Some of the A1’s engines are noisier than others. Choose the 1.0-litre petrol and try to work it hard - as you’re likely to need to – and you’ll hear a raspy three-cylinder warble as the revs rise. The 1.6 diesel is worse again; it’s gruff even when it’s idling, and this turns into an unpleasant clatter as you work it harder. It doesn’t calm down much once it’s warmed up, either.
Fortunately the 1.4-litre petrol has a calmer character, regardless of whether you’re going for the 123bhp option or the 148bhp version, which shuts down half of its four cylinders when you’re cruising at a steady speed to save fuel.
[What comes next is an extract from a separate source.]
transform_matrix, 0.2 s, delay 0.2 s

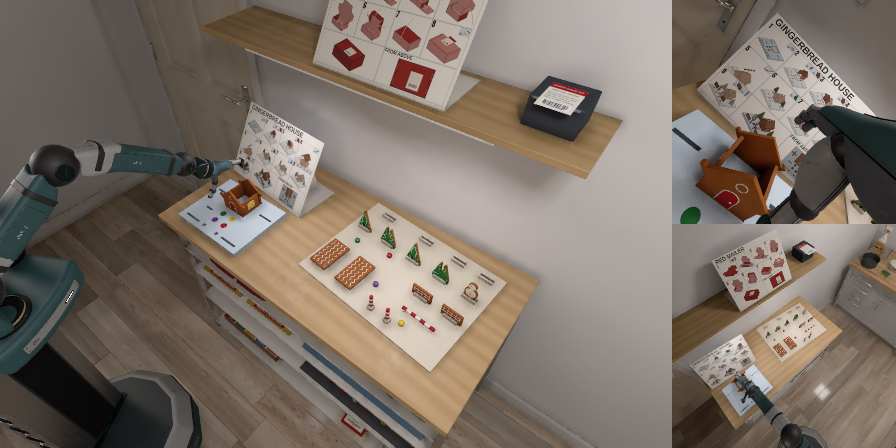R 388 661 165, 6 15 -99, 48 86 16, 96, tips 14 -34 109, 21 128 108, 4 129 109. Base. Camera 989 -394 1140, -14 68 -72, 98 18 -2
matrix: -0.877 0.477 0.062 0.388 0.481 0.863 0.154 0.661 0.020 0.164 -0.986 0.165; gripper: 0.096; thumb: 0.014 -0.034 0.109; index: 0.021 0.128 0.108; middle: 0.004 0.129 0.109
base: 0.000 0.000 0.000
You’ll hear more road and suspension noise as you go further up the range to versions with larger wheels and the more extreme suspension set-ups; however, the A1 does a better job of keeping these in check than many other small cars. There’s a bit of wind noise from around the door mirrors when you’re cruising at motorway speeds, but it’s no worse than you’ll find in many rivals.
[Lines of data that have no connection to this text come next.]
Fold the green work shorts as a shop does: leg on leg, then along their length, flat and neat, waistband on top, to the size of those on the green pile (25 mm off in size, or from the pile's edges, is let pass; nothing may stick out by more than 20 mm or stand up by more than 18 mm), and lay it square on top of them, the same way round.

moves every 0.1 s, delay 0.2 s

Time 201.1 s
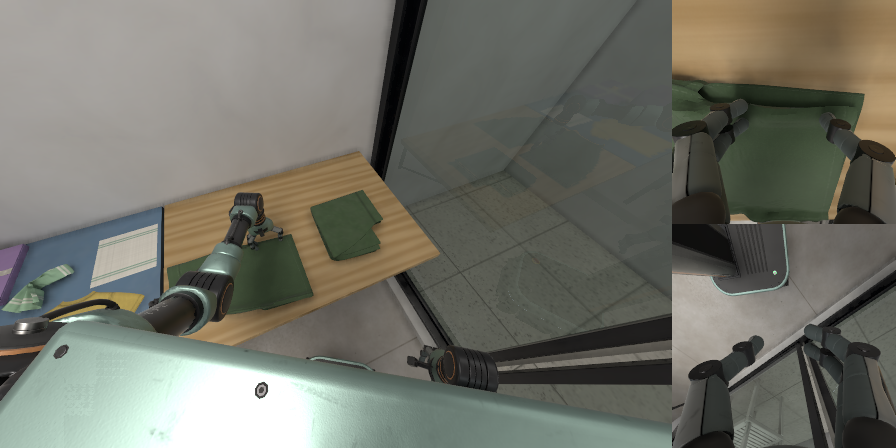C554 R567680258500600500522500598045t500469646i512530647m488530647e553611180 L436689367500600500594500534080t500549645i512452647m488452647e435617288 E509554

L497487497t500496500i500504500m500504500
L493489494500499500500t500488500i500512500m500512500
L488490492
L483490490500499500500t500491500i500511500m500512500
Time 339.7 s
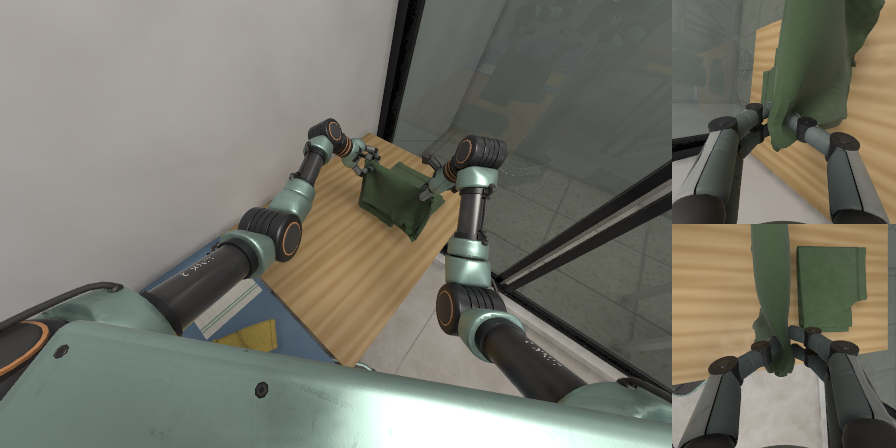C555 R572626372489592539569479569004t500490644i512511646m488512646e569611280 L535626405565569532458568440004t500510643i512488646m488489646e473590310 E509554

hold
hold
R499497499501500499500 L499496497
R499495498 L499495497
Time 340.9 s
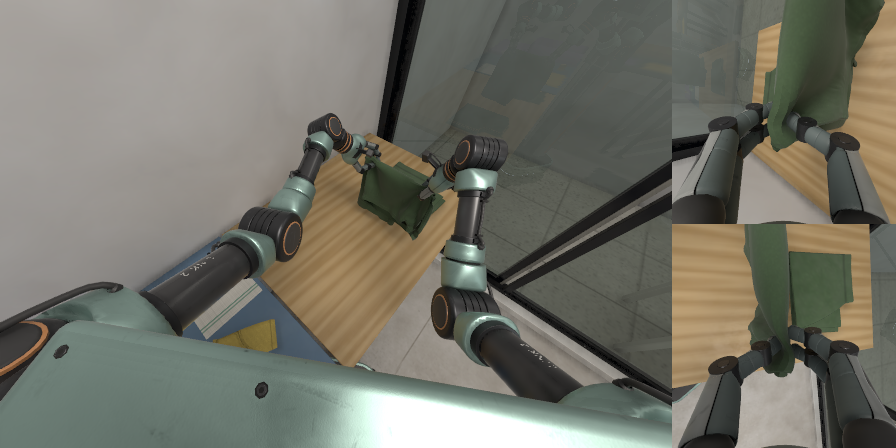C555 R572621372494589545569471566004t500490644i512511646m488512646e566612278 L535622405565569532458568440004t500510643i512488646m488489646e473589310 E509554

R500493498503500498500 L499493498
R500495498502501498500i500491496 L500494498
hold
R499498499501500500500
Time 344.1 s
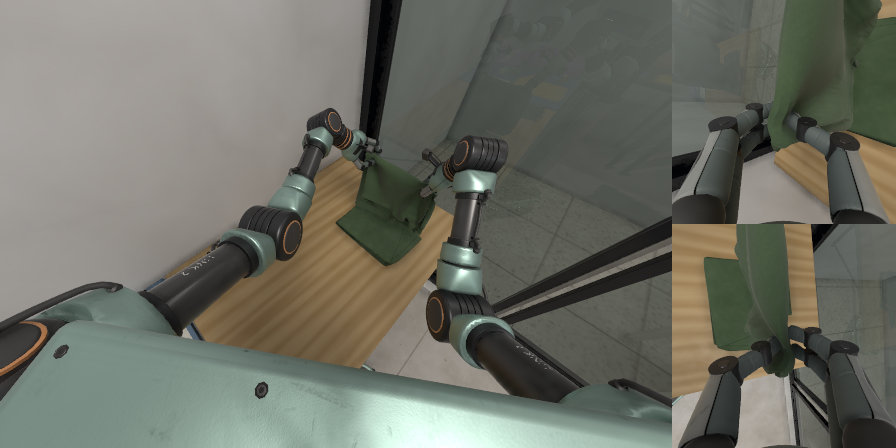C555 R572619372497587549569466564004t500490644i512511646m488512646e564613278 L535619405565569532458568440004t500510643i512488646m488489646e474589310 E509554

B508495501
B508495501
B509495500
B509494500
All of the manual gearboxes have a slick enough shift, and the optional S tronic automatic ’box changes gear quickly and smoothly; the only time you may find it a bit jerky is during low-speed manoeuvres, such as parking.
The S1, meanwhile, is more bullish altogether about its performance potential. The exhaust note from its potent 2.0-litre engine is more gravelly – but then, it is a hot hatch, so that’s as it should be, and it’s never so loud that it becomes genuinely tiresome.